Getting Around Eritrea
Eritrea is a small country and there are no passenger services between major settlements.
All foreign tourists have to obtain a permit from the Ministry of Tourism in Eritrea to travel outside Asmara. These are usually issued within 24 hours.
Side of the roadRight
The main roads are generally in very good condition. All major are sealed and well maintained, making road travel in standard-drive vehicles between cities relatively comfortable and swift. Minor roads are often unsealed and can be less comfortable, but they are generally well maintained. 4-wheel drive vehicles are recommended on all non-main roads and tracks.
Travelling on minor roads or off-road in the rainy season is inadvisable as heavy downpours can cause flooding, making tracks impassable and extremely dangerous.
You can book cars through the all major travel agents and local hire companies.
Taxis are unmetered and can be found in the major towns and cities and at Asmara airport. The airport route is relatively expensive compared with single journeys in the city. Taxis usually carry multiple passengers, but for a higher fee travellers can hire a taxi for themselves. Fares are higher at night (usually double) and should be negotiated in advance.
Although Eritreans love bicycle racing, there are no hire bikes in Eritrea. Towns and cities, including the centre of Asmara, are small enough to walk around comfortably.
Seatbelts are required when driving or seated in the front of a car, but not on buses.
There are no breakdown services in Eritrea, so make sure you have sufficient spare parts and supplies if travelling off the main roads or away from major towns and cities.
International driving licences are valid in Eritrea; you should also carry your national licence.
You must have the necessary travel permits before boarding any bus travelling beyond 25km (16 miles) outside Asmara.
It is not advisable to drive at night, especially on mountain roads with their precipitous edges. In some of the remote areas driving at night may actually be prohibited. If this is the case then you will be prevented from leaving the town you are in close to nightfall. If in doubt, check with the local administration.
Third-party insurance is mandatory. Petrol is extremely expensive but easily obtainable everywhere, except Dankalia and Sahel. Diesel is rationed and only allowed to be used by government vehicles.
Although taxis and some minibus services do operate in the larger cities (eg Asmara, Massawa and Keren), the most common and pleasurable method of getting around towns and cities in Eritrea is on foot. Asmara is the only city large enough to require taxi or buses for urban transit beyond the centre.
A steam railway built which fell into disrepair during the ‘Struggle’ for independence has been lovingly restored by former employees and now operates only as a tourist route. The 2,300m (7,500ft) climb from the coast to Asmara was built by the Italians in 1911 and later extended it to the city of Keren in the north of the country. It takes about 10 hours.
The railway currently offers trips for organised tours from anywhere between Asmara and Massawa.

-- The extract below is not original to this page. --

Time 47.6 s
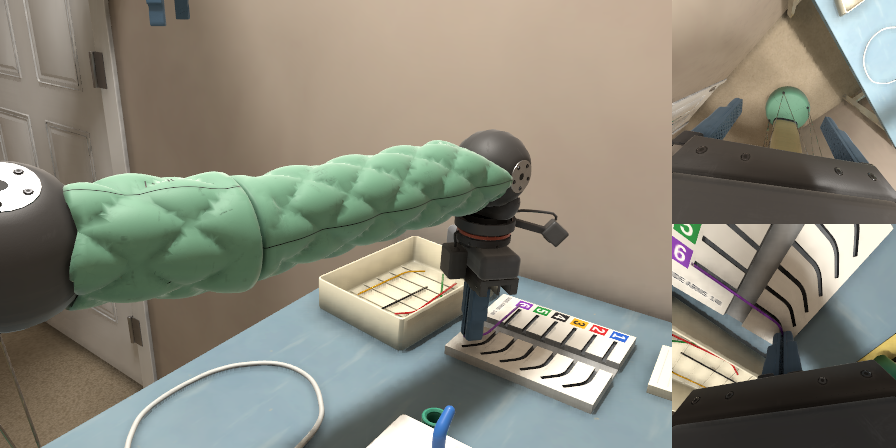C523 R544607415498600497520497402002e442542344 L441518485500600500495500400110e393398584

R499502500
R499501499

The route, from the highland plateau to the Red Sea coast, surely ranks as one of the world’s most unforgettable railway journeys, but to do it, you must pay several hundred dollars, so group bookings are the norm.

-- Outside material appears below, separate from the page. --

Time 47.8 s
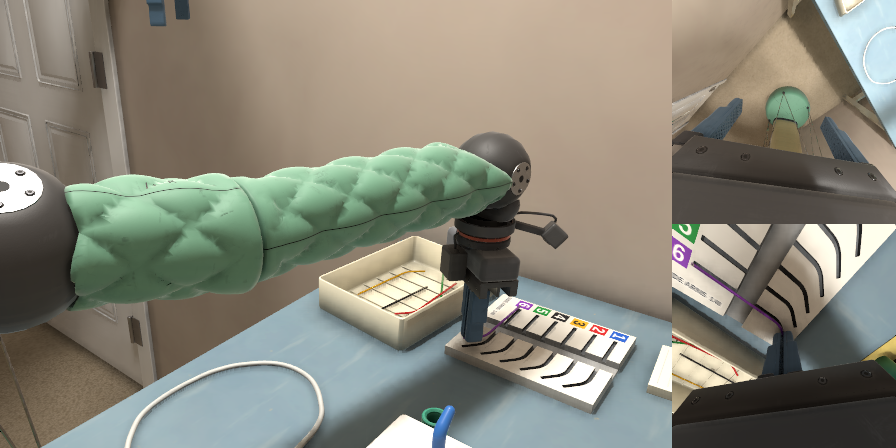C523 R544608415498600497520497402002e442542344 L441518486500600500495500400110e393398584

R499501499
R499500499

It is possible to hire boats in Massawa for travelling to or sailing around the Dahlak Islands, but services are scarce and should be arranged in advance through a local travel agent, such as Travel House International, who can provide a complete list of boat operators, including speedboats and dhows on which to visit the islands.
Permits are required to travel from the mainland and can be obtained from the Ministry of Tourism in Asmara.